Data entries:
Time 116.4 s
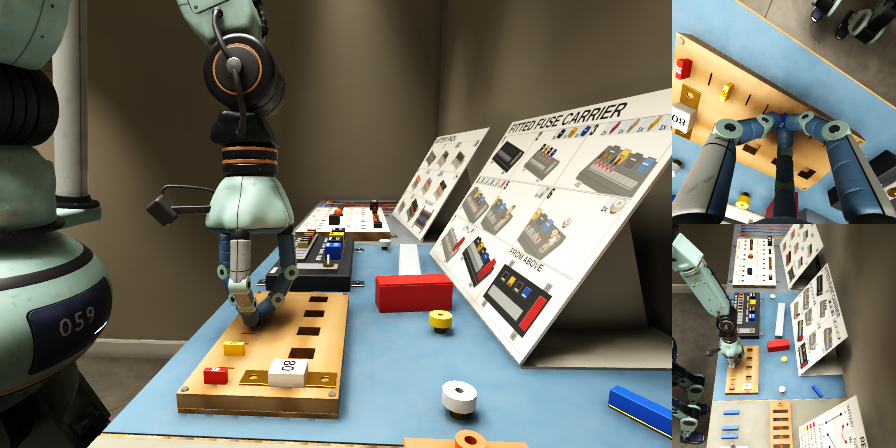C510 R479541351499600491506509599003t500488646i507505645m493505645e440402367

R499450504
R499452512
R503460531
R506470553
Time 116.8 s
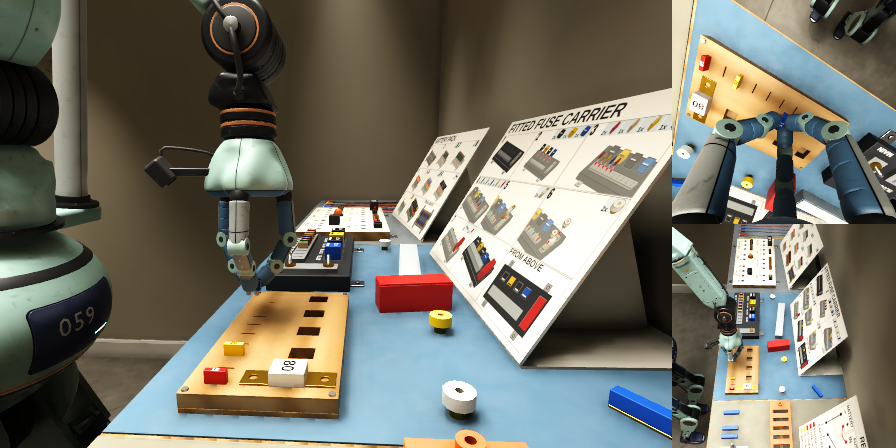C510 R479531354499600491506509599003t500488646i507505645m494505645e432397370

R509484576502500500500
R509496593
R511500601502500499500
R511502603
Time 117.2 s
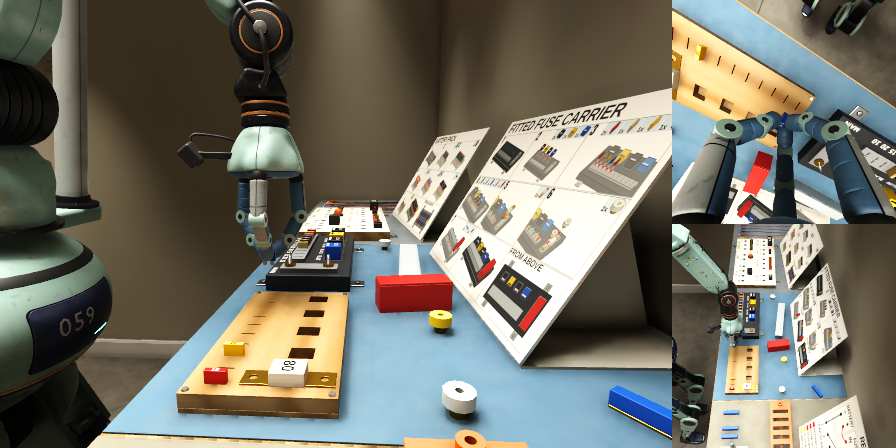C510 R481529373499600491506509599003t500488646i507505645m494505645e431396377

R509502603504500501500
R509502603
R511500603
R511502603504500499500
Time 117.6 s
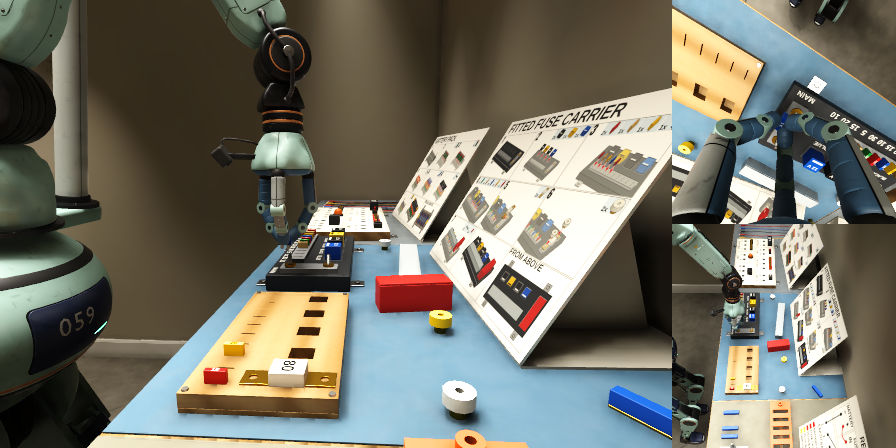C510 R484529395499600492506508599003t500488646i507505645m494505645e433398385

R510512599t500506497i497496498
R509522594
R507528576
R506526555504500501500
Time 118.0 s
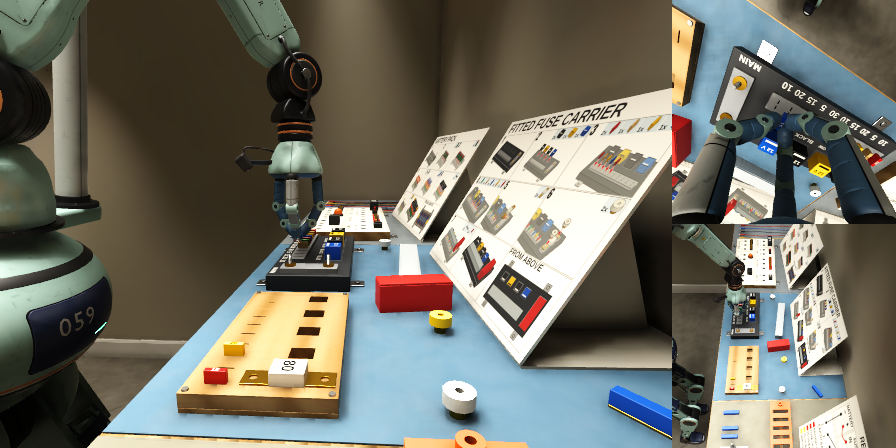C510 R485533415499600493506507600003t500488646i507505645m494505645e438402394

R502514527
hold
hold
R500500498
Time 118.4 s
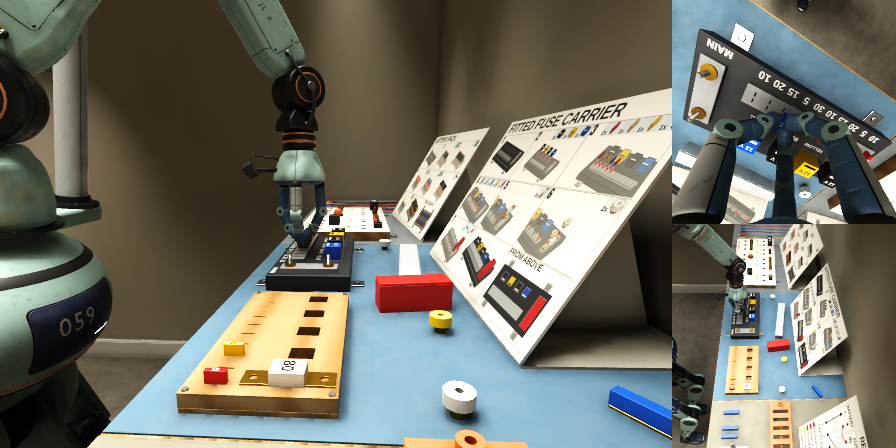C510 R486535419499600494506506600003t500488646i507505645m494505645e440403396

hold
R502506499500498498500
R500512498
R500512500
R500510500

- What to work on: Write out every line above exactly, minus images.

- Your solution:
Time 116.4 s
C510 R479541351499600491506509599003t500488646i507505645m493505645e440402367

R499450504
R499452512
R503460531
R506470553
Time 116.8 s
C510 R479531354499600491506509599003t500488646i507505645m494505645e432397370

R509484576502500500500
R509496593
R511500601502500499500
R511502603
Time 117.2 s
C510 R481529373499600491506509599003t500488646i507505645m494505645e431396377

R509502603504500501500
R509502603
R511500603
R511502603504500499500
Time 117.6 s
C510 R484529395499600492506508599003t500488646i507505645m494505645e433398385

R510512599t500506497i497496498
R509522594
R507528576
R506526555504500501500
Time 118.0 s
C510 R485533415499600493506507600003t500488646i507505645m494505645e438402394

R502514527
hold
hold
R500500498
Time 118.4 s
C510 R486535419499600494506506600003t500488646i507505645m494505645e440403396

hold
R502506499500498498500
R500512498
R500512500
R500510500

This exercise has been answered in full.